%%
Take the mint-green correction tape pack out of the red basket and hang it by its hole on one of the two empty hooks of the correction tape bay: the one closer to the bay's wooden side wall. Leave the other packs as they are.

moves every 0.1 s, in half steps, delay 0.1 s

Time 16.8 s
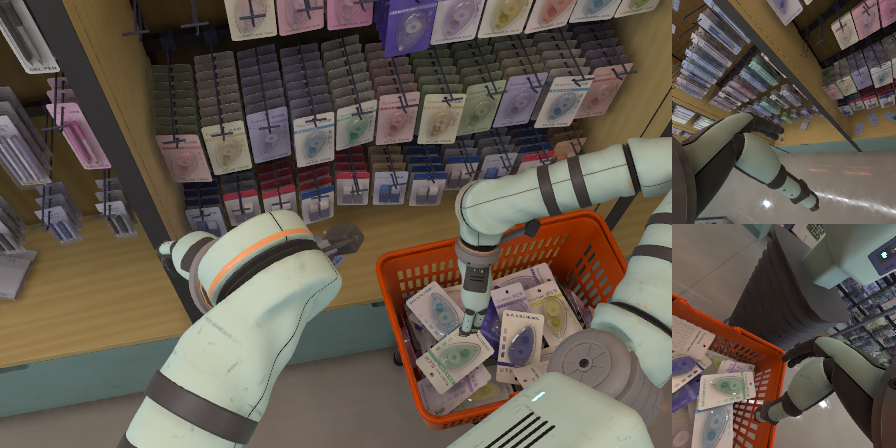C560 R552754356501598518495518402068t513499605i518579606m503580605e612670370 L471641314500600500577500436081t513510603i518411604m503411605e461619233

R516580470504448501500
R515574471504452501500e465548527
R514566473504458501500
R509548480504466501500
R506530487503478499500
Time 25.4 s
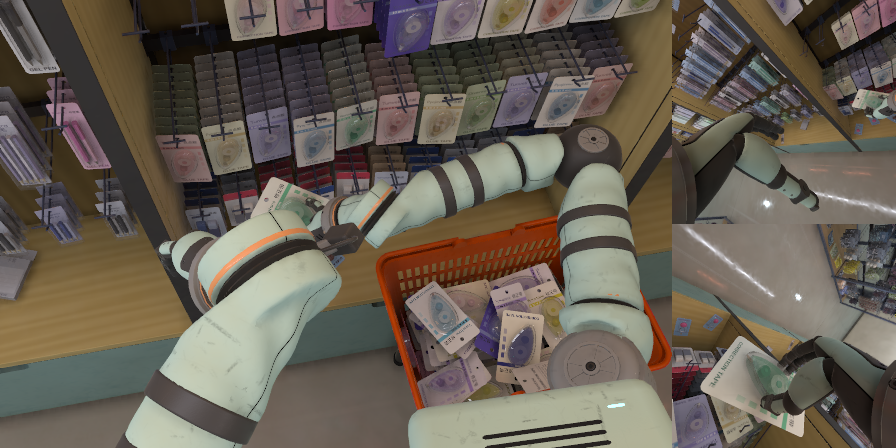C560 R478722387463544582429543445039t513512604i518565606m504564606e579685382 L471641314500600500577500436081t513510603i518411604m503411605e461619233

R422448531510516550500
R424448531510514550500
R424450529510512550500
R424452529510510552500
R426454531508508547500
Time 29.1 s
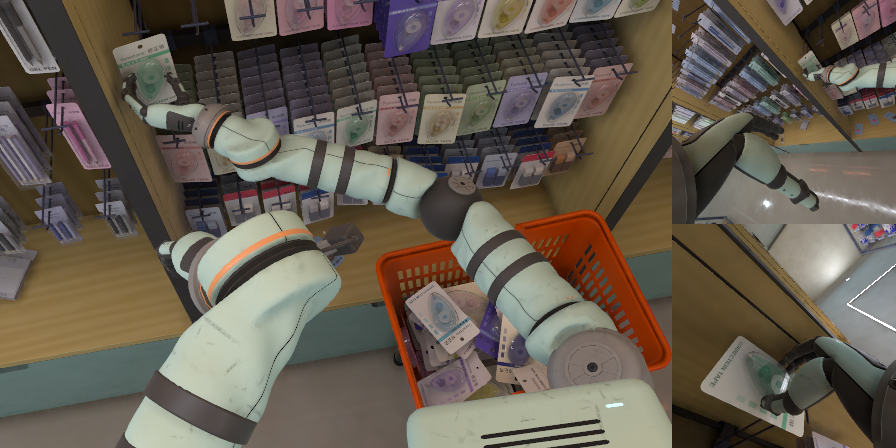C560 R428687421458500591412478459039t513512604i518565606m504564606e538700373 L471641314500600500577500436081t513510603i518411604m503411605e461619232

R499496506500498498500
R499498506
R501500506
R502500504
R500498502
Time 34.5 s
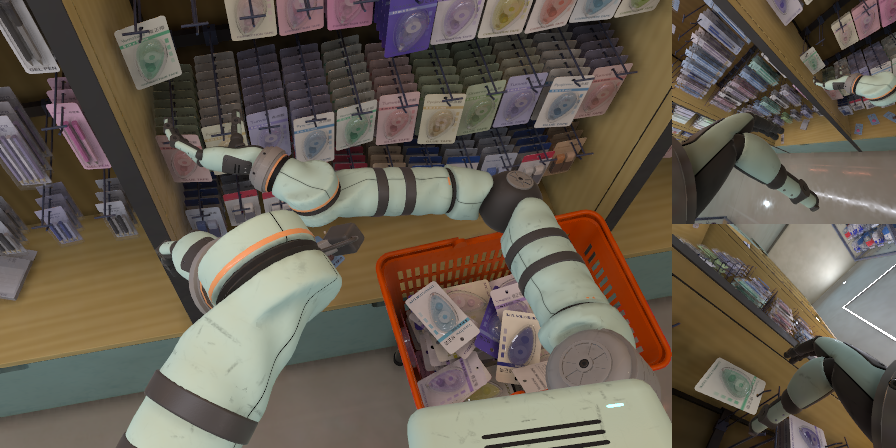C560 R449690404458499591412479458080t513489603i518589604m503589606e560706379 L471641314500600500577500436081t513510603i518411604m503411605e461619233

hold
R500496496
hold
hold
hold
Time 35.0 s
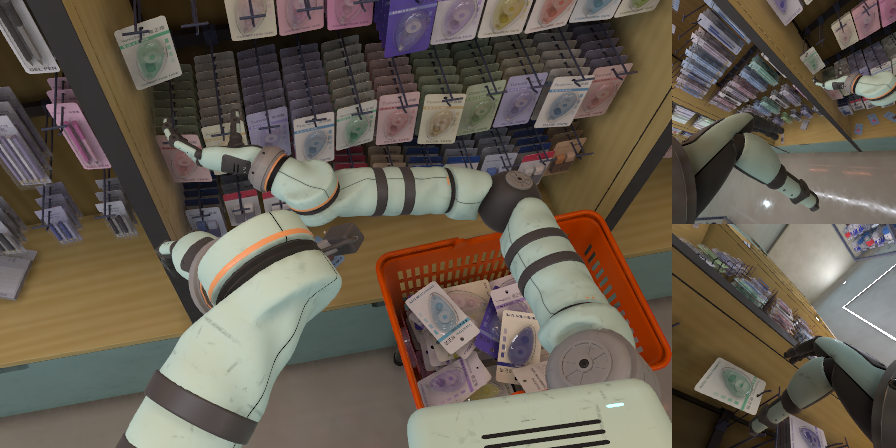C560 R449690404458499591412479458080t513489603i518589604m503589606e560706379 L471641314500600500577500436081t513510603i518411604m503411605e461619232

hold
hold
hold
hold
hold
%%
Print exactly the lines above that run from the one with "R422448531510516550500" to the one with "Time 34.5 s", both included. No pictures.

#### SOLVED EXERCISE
R422448531510516550500
R424448531510514550500
R424450529510512550500
R424452529510510552500
R426454531508508547500
Time 29.1 s
C560 R428687421458500591412478459039t513512604i518565606m504564606e538700373 L471641314500600500577500436081t513510603i518411604m503411605e461619232

R499496506500498498500
R499498506
R501500506
R502500504
R500498502
Time 34.5 s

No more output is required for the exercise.